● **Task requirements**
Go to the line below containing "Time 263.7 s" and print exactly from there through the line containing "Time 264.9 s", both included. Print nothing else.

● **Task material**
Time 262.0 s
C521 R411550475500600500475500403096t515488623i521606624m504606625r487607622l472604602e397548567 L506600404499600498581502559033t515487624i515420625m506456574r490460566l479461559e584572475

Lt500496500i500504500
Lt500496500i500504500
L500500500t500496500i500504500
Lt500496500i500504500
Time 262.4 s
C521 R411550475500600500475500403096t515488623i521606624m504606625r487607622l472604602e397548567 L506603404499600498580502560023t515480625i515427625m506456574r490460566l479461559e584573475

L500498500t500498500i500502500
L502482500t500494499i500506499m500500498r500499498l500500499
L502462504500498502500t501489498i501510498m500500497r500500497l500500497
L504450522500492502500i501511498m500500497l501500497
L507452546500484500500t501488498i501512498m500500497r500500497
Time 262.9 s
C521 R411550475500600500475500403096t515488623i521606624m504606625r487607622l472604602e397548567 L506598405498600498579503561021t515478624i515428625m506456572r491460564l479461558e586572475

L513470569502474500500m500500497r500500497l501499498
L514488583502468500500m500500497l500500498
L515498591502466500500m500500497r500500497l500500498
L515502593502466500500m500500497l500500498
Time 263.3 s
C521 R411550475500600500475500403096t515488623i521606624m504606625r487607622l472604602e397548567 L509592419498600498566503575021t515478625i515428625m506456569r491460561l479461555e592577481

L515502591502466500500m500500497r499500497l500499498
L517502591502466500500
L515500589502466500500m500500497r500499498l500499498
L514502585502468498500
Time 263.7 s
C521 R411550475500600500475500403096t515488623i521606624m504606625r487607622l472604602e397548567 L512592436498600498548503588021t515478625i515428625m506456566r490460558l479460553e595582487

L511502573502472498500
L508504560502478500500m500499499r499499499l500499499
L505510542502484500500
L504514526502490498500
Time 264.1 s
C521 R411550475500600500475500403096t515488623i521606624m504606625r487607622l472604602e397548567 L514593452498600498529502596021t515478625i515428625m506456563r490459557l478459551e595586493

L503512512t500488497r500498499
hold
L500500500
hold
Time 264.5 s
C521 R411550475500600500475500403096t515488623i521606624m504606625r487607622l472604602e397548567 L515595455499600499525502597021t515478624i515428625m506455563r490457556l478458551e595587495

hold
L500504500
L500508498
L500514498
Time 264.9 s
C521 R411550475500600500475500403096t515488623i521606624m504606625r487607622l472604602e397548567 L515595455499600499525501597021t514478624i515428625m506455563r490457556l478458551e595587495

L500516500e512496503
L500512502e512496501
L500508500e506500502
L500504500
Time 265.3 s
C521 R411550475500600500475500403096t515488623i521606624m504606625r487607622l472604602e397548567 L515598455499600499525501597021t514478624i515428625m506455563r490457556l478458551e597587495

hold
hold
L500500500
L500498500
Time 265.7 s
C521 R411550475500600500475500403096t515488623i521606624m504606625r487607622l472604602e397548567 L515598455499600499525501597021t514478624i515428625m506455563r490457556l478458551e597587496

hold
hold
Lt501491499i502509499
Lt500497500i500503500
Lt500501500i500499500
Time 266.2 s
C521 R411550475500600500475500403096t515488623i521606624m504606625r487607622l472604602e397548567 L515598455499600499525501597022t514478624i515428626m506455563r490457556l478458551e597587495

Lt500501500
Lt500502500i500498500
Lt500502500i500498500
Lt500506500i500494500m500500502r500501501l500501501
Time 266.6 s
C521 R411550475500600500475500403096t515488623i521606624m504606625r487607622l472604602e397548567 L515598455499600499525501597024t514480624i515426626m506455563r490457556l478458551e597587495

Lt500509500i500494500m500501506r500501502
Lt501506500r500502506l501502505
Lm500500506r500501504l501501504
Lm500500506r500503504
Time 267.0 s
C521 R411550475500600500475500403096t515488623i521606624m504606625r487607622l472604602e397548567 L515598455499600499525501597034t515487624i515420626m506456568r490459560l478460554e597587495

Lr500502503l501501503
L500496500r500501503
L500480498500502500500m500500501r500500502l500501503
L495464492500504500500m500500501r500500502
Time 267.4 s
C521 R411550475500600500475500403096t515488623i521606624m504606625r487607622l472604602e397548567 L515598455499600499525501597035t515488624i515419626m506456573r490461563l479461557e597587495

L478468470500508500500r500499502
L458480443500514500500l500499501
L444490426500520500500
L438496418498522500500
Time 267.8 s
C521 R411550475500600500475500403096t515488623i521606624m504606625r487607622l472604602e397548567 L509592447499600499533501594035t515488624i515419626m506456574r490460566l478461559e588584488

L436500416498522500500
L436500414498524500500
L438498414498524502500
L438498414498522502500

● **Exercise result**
Time 263.7 s
C521 R411550475500600500475500403096t515488623i521606624m504606625r487607622l472604602e397548567 L512592436498600498548503588021t515478625i515428625m506456566r490460558l479460553e595582487

L511502573502472498500
L508504560502478500500m500499499r499499499l500499499
L505510542502484500500
L504514526502490498500
Time 264.1 s
C521 R411550475500600500475500403096t515488623i521606624m504606625r487607622l472604602e397548567 L514593452498600498529502596021t515478625i515428625m506456563r490459557l478459551e595586493

L503512512t500488497r500498499
hold
L500500500
hold
Time 264.5 s
C521 R411550475500600500475500403096t515488623i521606624m504606625r487607622l472604602e397548567 L515595455499600499525502597021t515478624i515428625m506455563r490457556l478458551e595587495

hold
L500504500
L500508498
L500514498
Time 264.9 s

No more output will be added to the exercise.